New Deep Learning Algorithm Can Tell if You’re Above the Legal Drinking Limit
AI and Data Science Newsposted by ODSC Team January 12, 2023 ODSC Team
A new deep learning algorithm just needs 12 seconds to determine if you’re above the legal drinking limit. This comes to us from a paper published in Science Direct which states that La Trobe University researchers developed an algorithm that only needs about 12 seconds of audio to make a determination on blood alcohol count levels. The purpose of the program is to complement other more expensive breath-testing technologies.

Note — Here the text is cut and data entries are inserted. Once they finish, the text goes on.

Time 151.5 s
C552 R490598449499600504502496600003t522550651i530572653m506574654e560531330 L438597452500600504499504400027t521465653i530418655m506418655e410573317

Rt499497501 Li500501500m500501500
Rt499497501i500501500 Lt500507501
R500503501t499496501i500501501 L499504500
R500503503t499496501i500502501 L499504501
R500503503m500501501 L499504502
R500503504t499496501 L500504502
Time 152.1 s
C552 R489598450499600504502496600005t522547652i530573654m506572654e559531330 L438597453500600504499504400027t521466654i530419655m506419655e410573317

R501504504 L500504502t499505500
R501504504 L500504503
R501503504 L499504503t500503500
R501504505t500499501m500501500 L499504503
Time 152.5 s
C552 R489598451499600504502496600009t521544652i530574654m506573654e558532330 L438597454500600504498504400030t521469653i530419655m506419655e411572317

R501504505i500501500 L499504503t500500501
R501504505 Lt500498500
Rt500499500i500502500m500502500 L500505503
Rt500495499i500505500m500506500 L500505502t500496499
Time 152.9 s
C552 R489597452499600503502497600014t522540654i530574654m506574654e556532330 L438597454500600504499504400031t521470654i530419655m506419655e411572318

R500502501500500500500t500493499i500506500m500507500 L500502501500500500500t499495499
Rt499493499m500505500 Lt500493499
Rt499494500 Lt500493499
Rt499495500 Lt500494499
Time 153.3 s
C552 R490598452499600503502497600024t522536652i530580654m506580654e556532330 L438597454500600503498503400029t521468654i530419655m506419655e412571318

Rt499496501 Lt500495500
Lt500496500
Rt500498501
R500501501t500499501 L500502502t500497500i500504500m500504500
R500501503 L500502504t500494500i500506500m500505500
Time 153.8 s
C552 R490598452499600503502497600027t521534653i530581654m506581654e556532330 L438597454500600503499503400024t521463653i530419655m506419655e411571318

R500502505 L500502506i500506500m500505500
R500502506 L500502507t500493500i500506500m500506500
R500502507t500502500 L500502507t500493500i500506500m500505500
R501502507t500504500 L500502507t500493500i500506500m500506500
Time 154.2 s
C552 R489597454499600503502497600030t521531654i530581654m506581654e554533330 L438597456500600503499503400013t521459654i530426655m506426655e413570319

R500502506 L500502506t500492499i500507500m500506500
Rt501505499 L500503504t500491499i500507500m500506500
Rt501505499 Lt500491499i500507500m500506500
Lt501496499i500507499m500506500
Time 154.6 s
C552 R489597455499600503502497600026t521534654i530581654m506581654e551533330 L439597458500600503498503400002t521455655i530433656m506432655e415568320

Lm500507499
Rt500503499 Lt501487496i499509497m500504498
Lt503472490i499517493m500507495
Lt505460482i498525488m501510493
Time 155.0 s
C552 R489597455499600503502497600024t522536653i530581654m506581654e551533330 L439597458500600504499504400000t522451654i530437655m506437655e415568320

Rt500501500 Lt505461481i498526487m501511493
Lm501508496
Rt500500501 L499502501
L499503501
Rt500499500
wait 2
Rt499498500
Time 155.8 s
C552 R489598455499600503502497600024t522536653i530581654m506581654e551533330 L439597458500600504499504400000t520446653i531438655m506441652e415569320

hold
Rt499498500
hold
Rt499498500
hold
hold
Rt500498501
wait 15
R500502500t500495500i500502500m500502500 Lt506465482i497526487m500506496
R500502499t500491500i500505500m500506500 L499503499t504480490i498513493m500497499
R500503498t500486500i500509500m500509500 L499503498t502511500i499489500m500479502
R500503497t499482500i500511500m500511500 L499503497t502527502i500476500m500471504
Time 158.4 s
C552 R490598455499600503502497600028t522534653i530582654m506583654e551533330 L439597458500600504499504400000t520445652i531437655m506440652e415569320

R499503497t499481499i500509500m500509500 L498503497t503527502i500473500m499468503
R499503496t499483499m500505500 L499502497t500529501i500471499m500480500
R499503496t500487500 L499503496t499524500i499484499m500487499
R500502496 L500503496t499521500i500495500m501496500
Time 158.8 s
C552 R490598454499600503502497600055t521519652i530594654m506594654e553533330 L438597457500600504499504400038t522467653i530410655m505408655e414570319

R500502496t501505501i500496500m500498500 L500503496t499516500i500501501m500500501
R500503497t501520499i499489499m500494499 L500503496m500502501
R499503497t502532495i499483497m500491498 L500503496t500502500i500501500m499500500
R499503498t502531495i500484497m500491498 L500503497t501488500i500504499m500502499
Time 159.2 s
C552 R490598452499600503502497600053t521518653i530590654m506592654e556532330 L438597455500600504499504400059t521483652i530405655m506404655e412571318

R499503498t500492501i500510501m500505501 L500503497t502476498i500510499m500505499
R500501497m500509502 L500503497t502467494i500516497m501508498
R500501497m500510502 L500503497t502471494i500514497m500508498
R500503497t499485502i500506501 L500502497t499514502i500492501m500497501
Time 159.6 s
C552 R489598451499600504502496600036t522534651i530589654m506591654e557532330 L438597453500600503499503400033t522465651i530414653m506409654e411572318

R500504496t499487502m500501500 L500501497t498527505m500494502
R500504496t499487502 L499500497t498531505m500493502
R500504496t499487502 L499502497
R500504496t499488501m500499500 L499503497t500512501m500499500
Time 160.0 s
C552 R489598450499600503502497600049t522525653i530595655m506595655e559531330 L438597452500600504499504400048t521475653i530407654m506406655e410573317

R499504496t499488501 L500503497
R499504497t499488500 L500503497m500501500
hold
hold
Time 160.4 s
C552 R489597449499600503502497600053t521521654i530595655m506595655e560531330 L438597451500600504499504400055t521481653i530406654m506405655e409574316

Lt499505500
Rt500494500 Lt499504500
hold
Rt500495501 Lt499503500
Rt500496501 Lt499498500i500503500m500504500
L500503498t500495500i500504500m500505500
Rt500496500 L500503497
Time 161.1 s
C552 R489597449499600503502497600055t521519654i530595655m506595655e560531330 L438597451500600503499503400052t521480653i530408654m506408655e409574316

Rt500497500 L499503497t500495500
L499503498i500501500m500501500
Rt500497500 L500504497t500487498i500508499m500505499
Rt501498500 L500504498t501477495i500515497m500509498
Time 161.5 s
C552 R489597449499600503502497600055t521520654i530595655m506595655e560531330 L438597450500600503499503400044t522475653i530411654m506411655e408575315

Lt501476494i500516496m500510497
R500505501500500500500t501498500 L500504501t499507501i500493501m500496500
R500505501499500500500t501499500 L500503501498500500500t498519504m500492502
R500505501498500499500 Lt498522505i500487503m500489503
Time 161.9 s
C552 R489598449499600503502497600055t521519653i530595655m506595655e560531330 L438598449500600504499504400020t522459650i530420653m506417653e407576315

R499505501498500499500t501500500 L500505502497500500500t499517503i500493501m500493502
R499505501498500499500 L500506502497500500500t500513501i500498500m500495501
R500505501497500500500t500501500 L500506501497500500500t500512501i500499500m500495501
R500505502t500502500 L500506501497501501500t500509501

The study’s leader is Ph.D. student Abraham Albert Bonela, under the supervision of Professors Emmanuel Kuntsche from the Center of Alcohol Policy Research and Associate Professor Zhen He from Research and the Department of Computer Science and Information Technology at La Trobe University. The audio-based deep learning algorithm, ADLAIA, was trained to detect and identify alcohol inebriation levels based on a 12-second clip of their speech.
How this algorithm works is interesting. First, it was developed and trained against a database dataset of over 12,000 audio clips from both sober and inebriated speakers. So far the deep learning algorithm is able to identify inebriated speakers with an accuracy of almost 70%. The program performed better the higher the BAC count of the speaker was, moving closer to 80%. Though it’s still early in the process, the algorithm’s results are quite promising. And with that promise comes very interesting possibilities according to Albert Bonela, “A test that could simply rely on someone speaking into a microphone would be a game changer.”
Imagine a simple, low-cost, and accurate program, that can determine with high accuracy if someone was above the legal limit. It could be an impressive tool when it comes to public safety. Looking to the future, the study’s lead is also looking into the possibility of algorithms integration into mobile apps. “Upon further improvement in its overall performance, ADLAIA could be integrated into mobile applications and used as a preliminary tool for identifying alcohol-inebriated individuals.” This could provide not only law enforcement with another tool, but private establishments such as bars, pubs, etc. with a means to easily test if patrons are over the legal limit before ending service or even calling for a pick up so they don’t drink and drive.
The exposition of AI technology in medicine seems to be continuing early into 2023. It will be interesting to see what AI and deep learning technologies will bring us this year.